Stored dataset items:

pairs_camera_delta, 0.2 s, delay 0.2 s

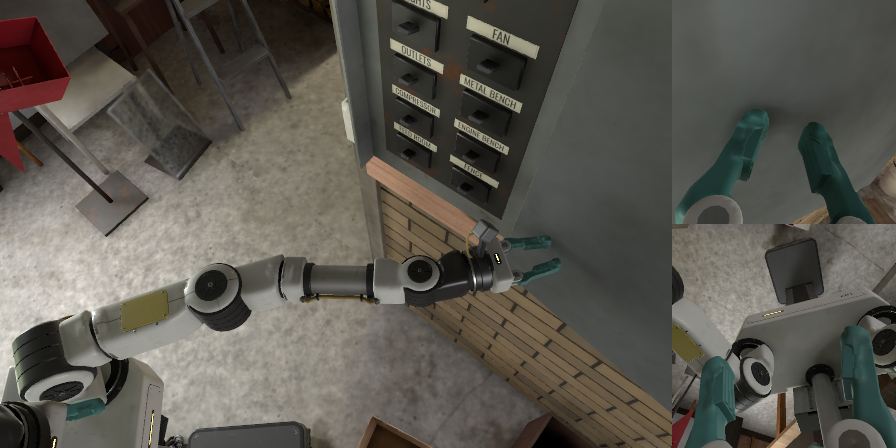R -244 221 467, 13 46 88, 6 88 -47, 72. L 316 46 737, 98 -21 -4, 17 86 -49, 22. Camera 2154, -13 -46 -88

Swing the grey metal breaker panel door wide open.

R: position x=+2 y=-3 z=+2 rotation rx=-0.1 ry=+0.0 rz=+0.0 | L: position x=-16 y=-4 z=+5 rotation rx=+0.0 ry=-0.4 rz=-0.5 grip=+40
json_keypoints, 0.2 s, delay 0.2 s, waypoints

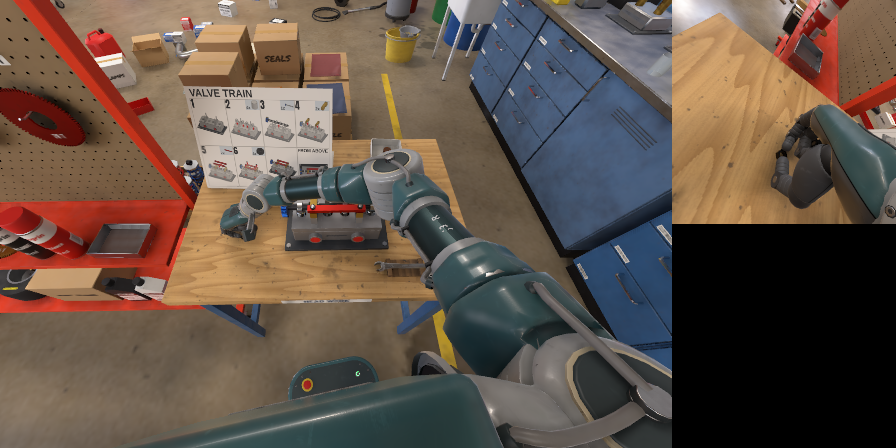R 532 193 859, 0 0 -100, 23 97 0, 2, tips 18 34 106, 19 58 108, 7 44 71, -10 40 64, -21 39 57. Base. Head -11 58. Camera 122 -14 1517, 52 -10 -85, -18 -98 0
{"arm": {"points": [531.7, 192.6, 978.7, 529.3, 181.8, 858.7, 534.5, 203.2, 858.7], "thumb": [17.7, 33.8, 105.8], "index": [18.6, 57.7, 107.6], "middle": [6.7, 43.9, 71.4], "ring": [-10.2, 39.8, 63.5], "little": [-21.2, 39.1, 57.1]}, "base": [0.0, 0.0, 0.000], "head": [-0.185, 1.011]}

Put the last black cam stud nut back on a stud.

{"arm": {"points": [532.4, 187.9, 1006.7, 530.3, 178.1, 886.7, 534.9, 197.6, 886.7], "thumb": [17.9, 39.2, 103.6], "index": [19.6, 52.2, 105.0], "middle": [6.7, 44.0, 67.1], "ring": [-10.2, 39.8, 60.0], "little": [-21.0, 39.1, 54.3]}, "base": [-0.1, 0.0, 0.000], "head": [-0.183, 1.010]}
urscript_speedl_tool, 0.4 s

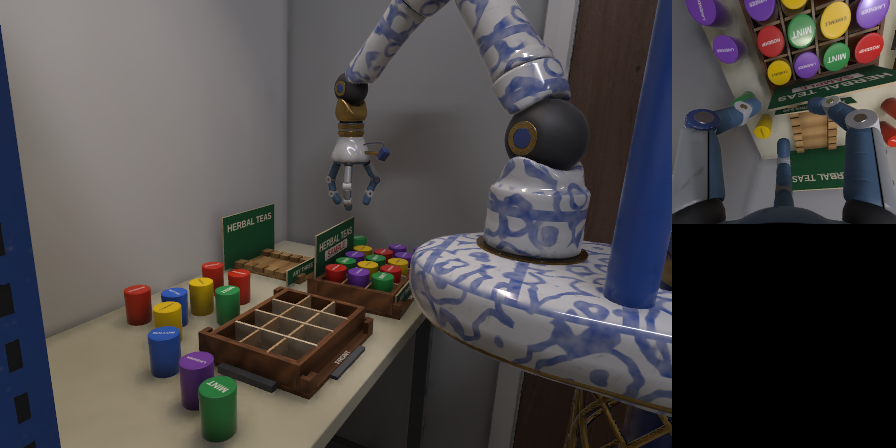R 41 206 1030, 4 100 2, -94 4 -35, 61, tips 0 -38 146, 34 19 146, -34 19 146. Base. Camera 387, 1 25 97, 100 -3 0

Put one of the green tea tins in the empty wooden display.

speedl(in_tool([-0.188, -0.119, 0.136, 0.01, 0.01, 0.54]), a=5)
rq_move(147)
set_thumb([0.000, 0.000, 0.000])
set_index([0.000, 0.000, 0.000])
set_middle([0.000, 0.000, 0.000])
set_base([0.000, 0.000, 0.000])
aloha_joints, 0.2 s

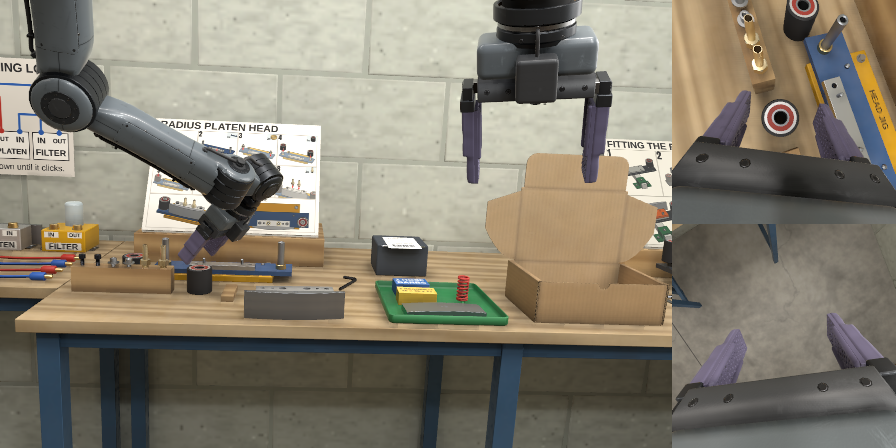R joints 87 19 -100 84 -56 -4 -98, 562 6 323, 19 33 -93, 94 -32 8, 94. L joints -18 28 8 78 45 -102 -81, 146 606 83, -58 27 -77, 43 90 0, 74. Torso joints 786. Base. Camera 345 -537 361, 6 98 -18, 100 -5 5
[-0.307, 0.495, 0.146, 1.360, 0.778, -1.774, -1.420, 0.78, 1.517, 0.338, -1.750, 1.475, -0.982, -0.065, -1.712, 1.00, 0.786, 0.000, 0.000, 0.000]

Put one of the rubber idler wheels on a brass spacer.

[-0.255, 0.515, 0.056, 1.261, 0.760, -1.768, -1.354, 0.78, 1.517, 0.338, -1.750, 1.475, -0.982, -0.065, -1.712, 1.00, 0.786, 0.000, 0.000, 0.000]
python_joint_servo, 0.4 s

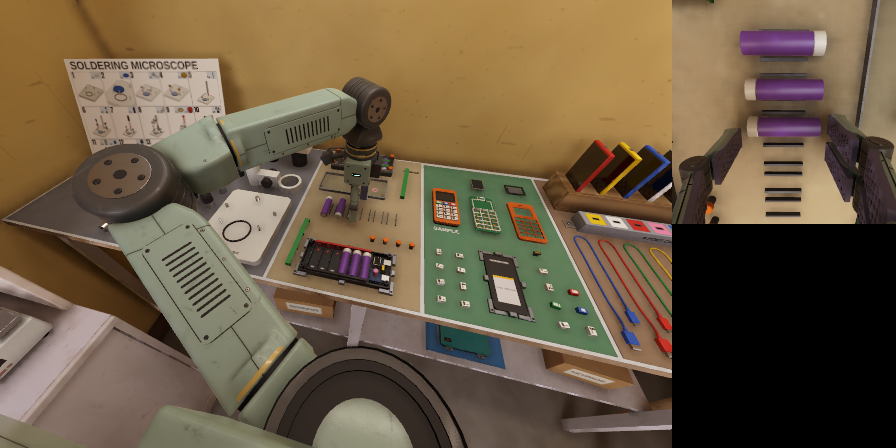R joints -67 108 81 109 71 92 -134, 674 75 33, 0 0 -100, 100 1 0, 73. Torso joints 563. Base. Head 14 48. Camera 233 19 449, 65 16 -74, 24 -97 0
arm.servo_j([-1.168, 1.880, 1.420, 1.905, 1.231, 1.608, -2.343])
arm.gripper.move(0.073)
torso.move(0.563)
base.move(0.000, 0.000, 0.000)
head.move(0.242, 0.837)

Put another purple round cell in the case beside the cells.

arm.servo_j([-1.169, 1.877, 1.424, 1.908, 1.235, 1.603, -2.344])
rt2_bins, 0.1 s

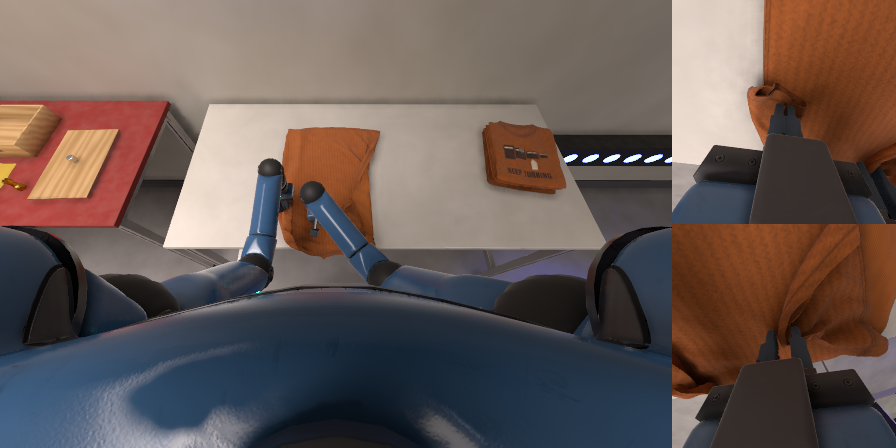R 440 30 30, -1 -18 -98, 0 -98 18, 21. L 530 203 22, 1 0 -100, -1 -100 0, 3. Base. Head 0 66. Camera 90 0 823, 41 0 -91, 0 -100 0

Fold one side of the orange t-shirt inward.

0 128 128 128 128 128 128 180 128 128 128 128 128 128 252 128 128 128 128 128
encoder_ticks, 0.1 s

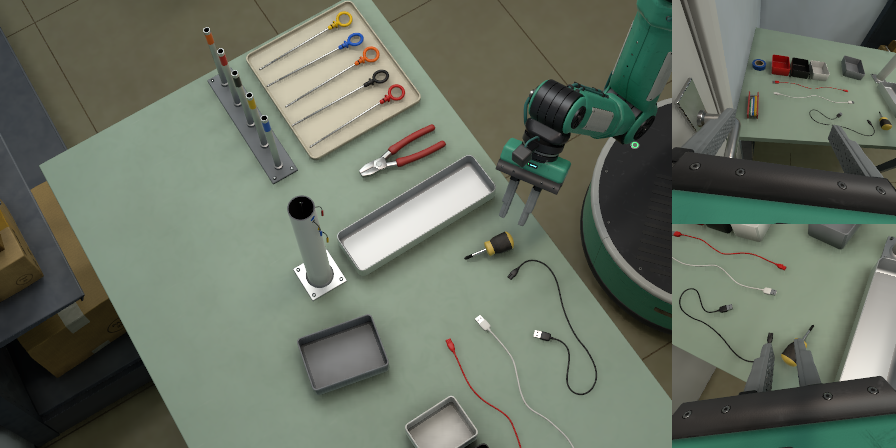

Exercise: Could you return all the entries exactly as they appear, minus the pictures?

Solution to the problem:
pairs_camera_delta, 0.2 s, delay 0.2 s

R -244 221 467, 13 46 88, 6 88 -47, 72. L 316 46 737, 98 -21 -4, 17 86 -49, 22. Camera 2154, -13 -46 -88

Swing the grey metal breaker panel door wide open.

R: position x=+2 y=-3 z=+2 rotation rx=-0.1 ry=+0.0 rz=+0.0 | L: position x=-16 y=-4 z=+5 rotation rx=+0.0 ry=-0.4 rz=-0.5 grip=+40
json_keypoints, 0.2 s, delay 0.2 s, waypoints

R 532 193 859, 0 0 -100, 23 97 0, 2, tips 18 34 106, 19 58 108, 7 44 71, -10 40 64, -21 39 57. Base. Head -11 58. Camera 122 -14 1517, 52 -10 -85, -18 -98 0
{"arm": {"points": [531.7, 192.6, 978.7, 529.3, 181.8, 858.7, 534.5, 203.2, 858.7], "thumb": [17.7, 33.8, 105.8], "index": [18.6, 57.7, 107.6], "middle": [6.7, 43.9, 71.4], "ring": [-10.2, 39.8, 63.5], "little": [-21.2, 39.1, 57.1]}, "base": [0.0, 0.0, 0.000], "head": [-0.185, 1.011]}

Put the last black cam stud nut back on a stud.

{"arm": {"points": [532.4, 187.9, 1006.7, 530.3, 178.1, 886.7, 534.9, 197.6, 886.7], "thumb": [17.9, 39.2, 103.6], "index": [19.6, 52.2, 105.0], "middle": [6.7, 44.0, 67.1], "ring": [-10.2, 39.8, 60.0], "little": [-21.0, 39.1, 54.3]}, "base": [-0.1, 0.0, 0.000], "head": [-0.183, 1.010]}
urscript_speedl_tool, 0.4 s

R 41 206 1030, 4 100 2, -94 4 -35, 61, tips 0 -38 146, 34 19 146, -34 19 146. Base. Camera 387, 1 25 97, 100 -3 0

Put one of the green tea tins in the empty wooden display.

speedl(in_tool([-0.188, -0.119, 0.136, 0.01, 0.01, 0.54]), a=5)
rq_move(147)
set_thumb([0.000, 0.000, 0.000])
set_index([0.000, 0.000, 0.000])
set_middle([0.000, 0.000, 0.000])
set_base([0.000, 0.000, 0.000])
aloha_joints, 0.2 s

R joints 87 19 -100 84 -56 -4 -98, 562 6 323, 19 33 -93, 94 -32 8, 94. L joints -18 28 8 78 45 -102 -81, 146 606 83, -58 27 -77, 43 90 0, 74. Torso joints 786. Base. Camera 345 -537 361, 6 98 -18, 100 -5 5
[-0.307, 0.495, 0.146, 1.360, 0.778, -1.774, -1.420, 0.78, 1.517, 0.338, -1.750, 1.475, -0.982, -0.065, -1.712, 1.00, 0.786, 0.000, 0.000, 0.000]

Put one of the rubber idler wheels on a brass spacer.

[-0.255, 0.515, 0.056, 1.261, 0.760, -1.768, -1.354, 0.78, 1.517, 0.338, -1.750, 1.475, -0.982, -0.065, -1.712, 1.00, 0.786, 0.000, 0.000, 0.000]
python_joint_servo, 0.4 s

R joints -67 108 81 109 71 92 -134, 674 75 33, 0 0 -100, 100 1 0, 73. Torso joints 563. Base. Head 14 48. Camera 233 19 449, 65 16 -74, 24 -97 0
arm.servo_j([-1.168, 1.880, 1.420, 1.905, 1.231, 1.608, -2.343])
arm.gripper.move(0.073)
torso.move(0.563)
base.move(0.000, 0.000, 0.000)
head.move(0.242, 0.837)

Put another purple round cell in the case beside the cells.

arm.servo_j([-1.169, 1.877, 1.424, 1.908, 1.235, 1.603, -2.344])
rt2_bins, 0.1 s

R 440 30 30, -1 -18 -98, 0 -98 18, 21. L 530 203 22, 1 0 -100, -1 -100 0, 3. Base. Head 0 66. Camera 90 0 823, 41 0 -91, 0 -100 0

Fold one side of the orange t-shirt inward.

0 128 128 128 128 128 128 180 128 128 128 128 128 128 252 128 128 128 128 128
encoder_ticks, 0.1 s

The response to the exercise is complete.